Гопник-металлист понял, что на халяву разжиться «фирмой» ему явно не светит, и решил со всей возможной скоростью отступить, не принимая бой и бросив поверженных друзей. Мудрое решение.

— Еще увидимся! — крикнул нам гопник-металлист. Наверное, это должно было прозвучать грозно, но вышло скорее жалко.

Увы, социальная справедливость на этот раз не восторжествовала, часы «Монтана» вернулись к законным хозяевам.

— Это, походу, шпана с Фабричного, — сказал Витя озабоченно. — Как бы не было проблем. Соберут кодлу, человек в двадцать...

— Слышь ты, жертва аборта, — обратился я к здоровяку в линялой кепке, который уже начал приходить в себя, — вообще, люди в курсе, что мы тут работаем. Еще раз сунетесь — дернем на разбор, в «Софию». Понял?

Здоровяк издал несколько жалобных звуков, которые должны означать понимание.

— Вот и хорошо, — подвел я итог. — Пойдемте, парни. А то, как бы дружинники не прицепились.

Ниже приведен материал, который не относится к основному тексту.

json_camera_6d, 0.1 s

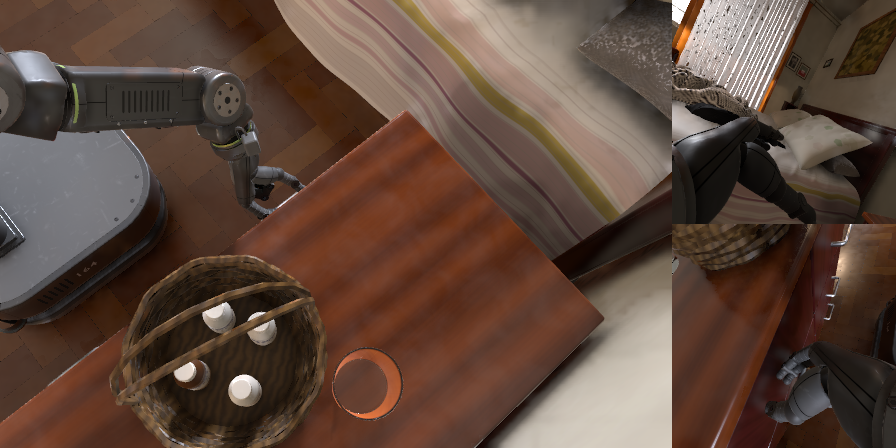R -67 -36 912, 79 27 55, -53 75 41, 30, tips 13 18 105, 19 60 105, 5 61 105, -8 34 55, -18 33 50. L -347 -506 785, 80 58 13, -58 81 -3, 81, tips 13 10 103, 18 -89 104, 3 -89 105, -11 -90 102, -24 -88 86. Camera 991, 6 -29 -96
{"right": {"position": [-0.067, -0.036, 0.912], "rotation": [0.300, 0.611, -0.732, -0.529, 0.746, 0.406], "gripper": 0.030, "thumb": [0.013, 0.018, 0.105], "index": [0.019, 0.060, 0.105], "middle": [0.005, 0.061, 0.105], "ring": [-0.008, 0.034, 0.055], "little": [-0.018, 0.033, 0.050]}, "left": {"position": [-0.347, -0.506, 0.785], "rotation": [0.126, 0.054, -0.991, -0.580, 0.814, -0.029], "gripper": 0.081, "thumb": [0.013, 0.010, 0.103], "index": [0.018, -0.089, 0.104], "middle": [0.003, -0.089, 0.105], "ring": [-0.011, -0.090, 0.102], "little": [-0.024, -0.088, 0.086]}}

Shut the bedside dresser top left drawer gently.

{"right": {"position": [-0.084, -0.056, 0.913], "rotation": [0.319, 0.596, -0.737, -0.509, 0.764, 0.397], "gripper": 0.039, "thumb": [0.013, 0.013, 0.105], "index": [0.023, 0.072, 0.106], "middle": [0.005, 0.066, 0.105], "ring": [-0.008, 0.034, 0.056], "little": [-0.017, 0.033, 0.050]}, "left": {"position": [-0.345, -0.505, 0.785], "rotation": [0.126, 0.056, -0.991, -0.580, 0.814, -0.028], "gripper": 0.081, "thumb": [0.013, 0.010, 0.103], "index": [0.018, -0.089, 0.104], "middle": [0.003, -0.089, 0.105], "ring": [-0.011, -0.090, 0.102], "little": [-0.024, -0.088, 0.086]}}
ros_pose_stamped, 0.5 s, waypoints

И мы шли по домам — готовиться к экзаменам, которые были совсем скоро. Родители требовали от меня срочно определиться с будущим вузом, их нервировало мое безразличие к собственной дальнейшей судьбе. Мне же было на самом деле все равно, в какой из институтов поступать. Если поступлю сейчас, то выпущусь как раз в девяносто втором. Прекрасное времечко для инженера. Или учителя истории. Или агронома. Лучше не придумаешь. Так что, подготовка к экзаменам у меня шла по остаточному принципу — почти все время съедала коммерция. А еще я влюбился.

Глава 9

Нет, я влюбился не в Юльку Голубеву. И, раз уж на то пошло, влюбился не я. Влюбился Алёша Петров, только вошедший в пору ранней юности. Вернее — не так. Не сам Алёша Петров. А его организм, доставшийся мне, человеку зрелому, уставшему и циничному. Слишком нормальному для того, чтобы взять и влюбиться в ученицу выпускного класса.